Sitting Is the New Smoking

In our early life and teens, we feel physically invulnerable and invincible. However, in later years, we come to believe that not only are we not invincible, but we also actually become ever more fragile with the passage of time. As more time passes, we say that this ever-increasing infirmity is because we are “getting old”, but the basic design of the body at the DNA level would seem to deny our collective experience. The body rejuvenates at the cellular level by replacing old cells with new ones several times each year. You are quite literally a new person at least two times per year!

Conversely, recent evidence shows that an enzyme in the DNA structure degrades slightly with each successive generation of new cells, hence explaining a part of the aging or degradation process. The aches and pains that usually show up around age thirty do not come from the aging process. These can always be traced to any of four areas of potential breakdown: lifestyle, biochemistry, biomechanics, and attitude. All of these are events or patterns that are the predictable negative consequences of tampering with nature’s design (Principal One: The Prime Directive). One example of biomechanical breakdown is when certain areas of the body that were injured or damaged may never have fully healed, in turn setting off a chain reaction that is almost always more pervasive to the body than perceived at the time of the injury. At the time, it is not considered serious and is basically ignored – it is perceived as something we should just learn to “live with.”

The Obstacles We Face

Though modern-day technology can positively improve the quality and duration of our lives, technology and the modern lifestyle also generate many obstacles to vitality. Some of the biggies are:

1.     The modern lifestyle requires excessive sitting – a task for which the human body was not designed to handle.
2.    Over the last 100 years, nutrient densities in our fruits and vegetables have dropped an average of seventy-five percent! It takes more food to get the same nutrition – hence one argument for supplements.
3.       Studies show that more than 80.000 harmful agents permeate our immediate physical environment. These are chemicals and pathogens, pollutants, and toxins that we breathe, eat and integrate into our physical bodies. This increase of the body’s need for vitamins, minerals, enzymes and exercise, which we are getting less of. Exercise is the best way to detoxify the body.
4.       Although the body is designed to handle and fully receive from intermittent high stress, it is not designed to handle or recover quickly from sustained high stress levels! Chronic high stress actually prevents the body’s natural rejuvenation mechanisms from working properly. Recovery from even minor maladies is thwarted and slowed when excessive stress is in the body, leaving it vulnerable to infections, injuries, depression and pathways of disease. It is common knowledge that psychological stress ages and degrades the body physically.
5.       Lack of consistent, natural, organic exercise. There is a vast minefield of exercise misinformation in our society. The exercise program described in my book “Fitness On Purpose” reflects the principles of nature and science combined, and therefore has tremendously greater leverage to impact the quality of life and our lifespan.

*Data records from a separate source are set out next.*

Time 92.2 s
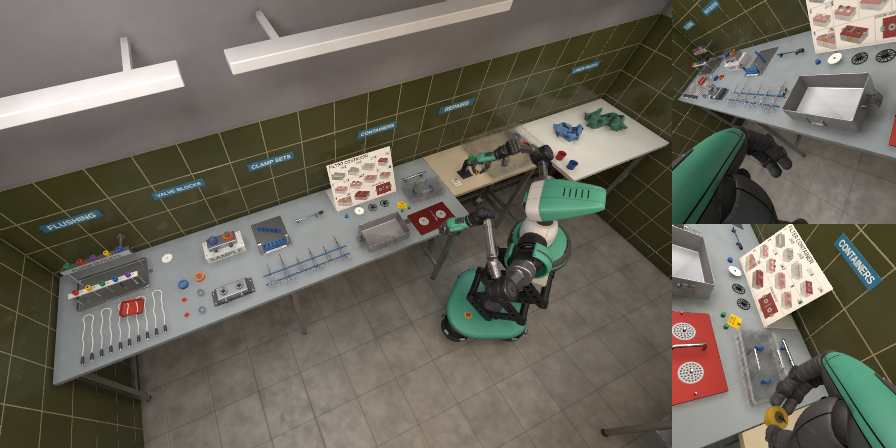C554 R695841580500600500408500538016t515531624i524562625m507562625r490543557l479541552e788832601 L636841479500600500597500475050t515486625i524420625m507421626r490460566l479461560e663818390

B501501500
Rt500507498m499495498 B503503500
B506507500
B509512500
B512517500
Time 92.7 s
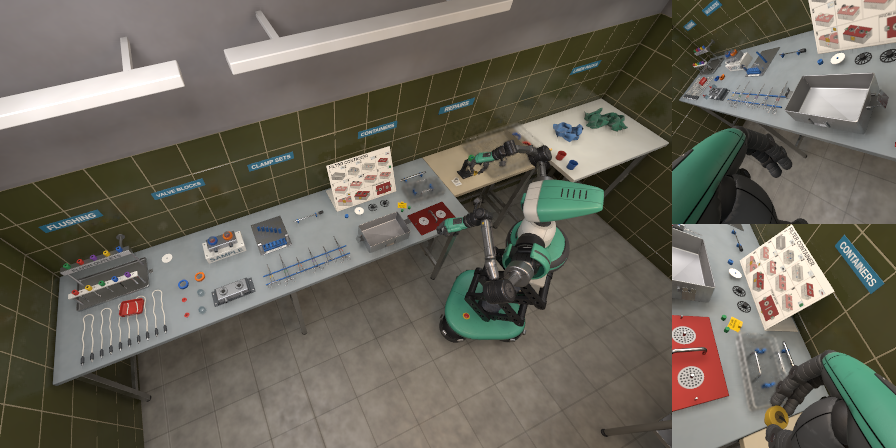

We are still surviving, even though all of these obstacles to our health exist. It is yet another testament to our bodies’ incredible capacity to adapt. However, given the dramatic rise in just about every major disease in the last 20 years, we are apparently reaching some kind of upper limit of stress, pollution, and what amounts to malnutrition. At what point, I wonder, will we reverse or stop this trend?

It is now estimated that the human body’s normal lifespan should be at least 150 years! Because there are so many obstacles to natural living, we pay for our ignorance of, or non-compliance with, natural principles - quite literally with our lives.

Survival Versus Vitality

The human body is a self-regulating biological wonder. It has been designed to survive under many extremes in temperature, humidity, nutritional requirements, food availability, activity levels, stress and so on. But Principle Two takes us beyond the realm of mere survival and indicates that we are designed to thrive vigorously.

The Prime Directive (Positive benefits arise from actions consistent with nature’s design) dictates that if you exercise, particularly in the manner suggested throughout this book, and your nutrition is basically balanced, you will have enabled your body toward vitality naturally. Balanced exercise and nutrition will result in vigorous health because it is the body’s natural response to this type of input.

If you really think about it, most of our body weight is muscle and bone designed for one thing – work. We are designed for activity. So nature’s design, like it or not, is to exercise, work, move and be active. The more that our actions are congruent to the design of our body, the more vitality we possess. It’s that simple.

It is the design itself – activity-based – of the human form that instructs us as to what our proper habits should be. Contrast this with plants and vegetation; they are designed to be stationary. It’s ridiculous to think of a plant exercising, isn’t it? It is equally ridiculous to believe or hope that you can be vital and sedentary. It is also ridiculous to think that junk food can nurture your body. Why do you think it’s called junk food anyway?

Our design has inherent capabilities such as strength and flexibility, which improve with training and atrophy (entropy) from being sedentary. Being sedentary is not natural, not germane to our design.